Dennis Coughlin

Personal information
- Full name: Dennis Michael Coughlin
- Date of birth: 26 November 1937 (age 87)
- Place of birth: Houghton-le-Spring, England
- Position(s): Centre forward

Senior career*
- Years: Team / Apps / (Gls)
- Shiney Row St Oswald's
- Durham City
- 1957–1960: Barnsley / 0 / (0)
- 1960–1963: Yeovil Town
- 1963–1966: Bournemouth & Boscombe Athletic / 88 / (40)
- 1966–1968: Swansea Town / 40 / (10)
- 1968: → Exeter City (loan) / 13 / (2)
- Chelmsford City
- King's Lynn
- Bedford Town
- South Shields

= Dennis Coughlin (footballer) =

English footballer

Dennis Michael Coughlin (born 26 November 1937) is an English former footballer who played as a centre forward.

==Career==
Coughlin began his career at Shiney Row St Oswald's, before moving on to Durham City. In 1957, Coughlin signed for Football League club Barnsley. Over the course of three years, Coughlin failed to make an appearance for Barnsley and moved to Yeovil Town. In March 1963, Coughlin moved back to the Football League, signing for Bournemouth & Boscombe Athletic. Coughlin made 88 appearances for the club, scoring 40 times.

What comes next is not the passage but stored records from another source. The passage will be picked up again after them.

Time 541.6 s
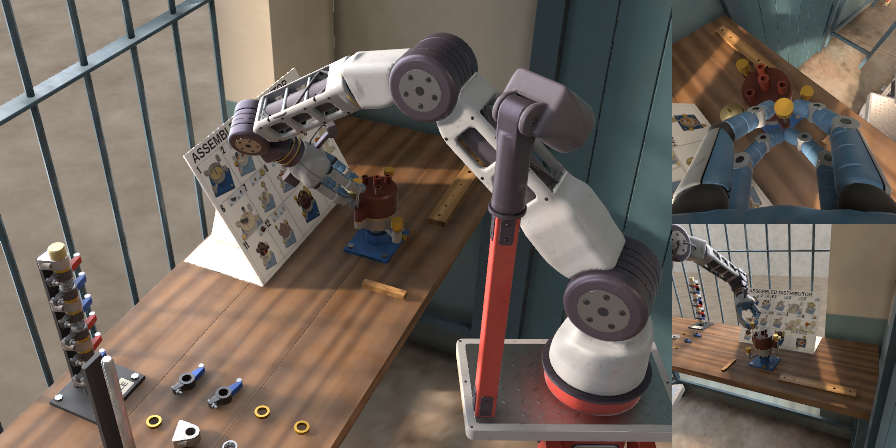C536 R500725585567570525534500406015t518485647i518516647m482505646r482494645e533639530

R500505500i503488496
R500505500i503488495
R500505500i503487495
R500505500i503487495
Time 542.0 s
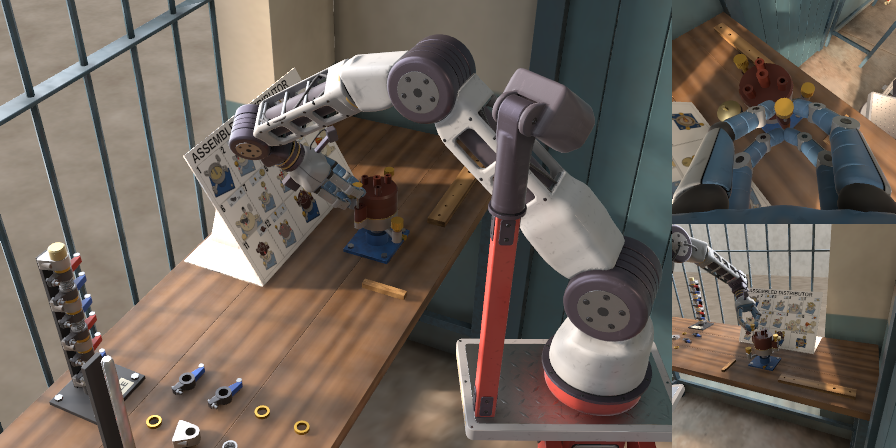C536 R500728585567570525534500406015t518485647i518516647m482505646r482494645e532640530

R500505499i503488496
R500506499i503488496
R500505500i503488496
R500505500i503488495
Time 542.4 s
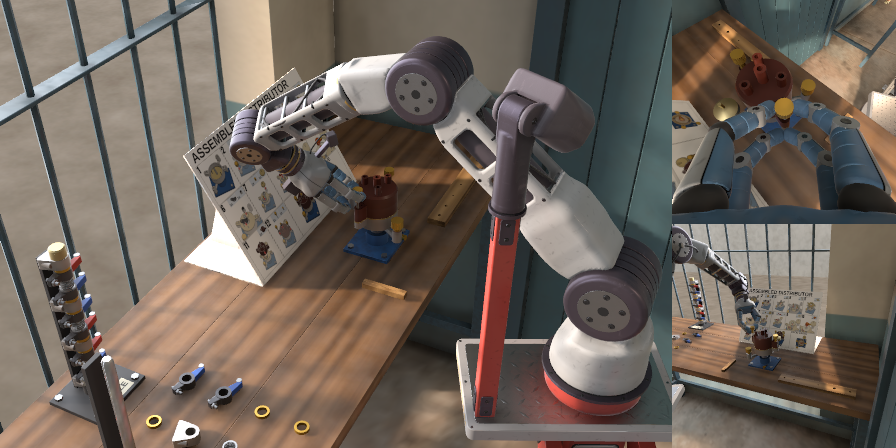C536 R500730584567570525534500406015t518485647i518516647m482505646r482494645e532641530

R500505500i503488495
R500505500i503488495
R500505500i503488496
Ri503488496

In August 1966, Coughlin signed for Swansea Town, in a deal that saw Ken Pound go the other way to Bournemouth. In March 1968, after ten goals in 40 league games for Swansea, Coughlin signed for Exeter City on loan. Coughlin scored two goals in 13 appearances for Exeter, returning to Non-League football with Chelmsford City ahead of the 1968–69 season. Coughlin later played for King's Lynn and Bedford Town, before returning to his native Tyne and Wear to play for South Shields.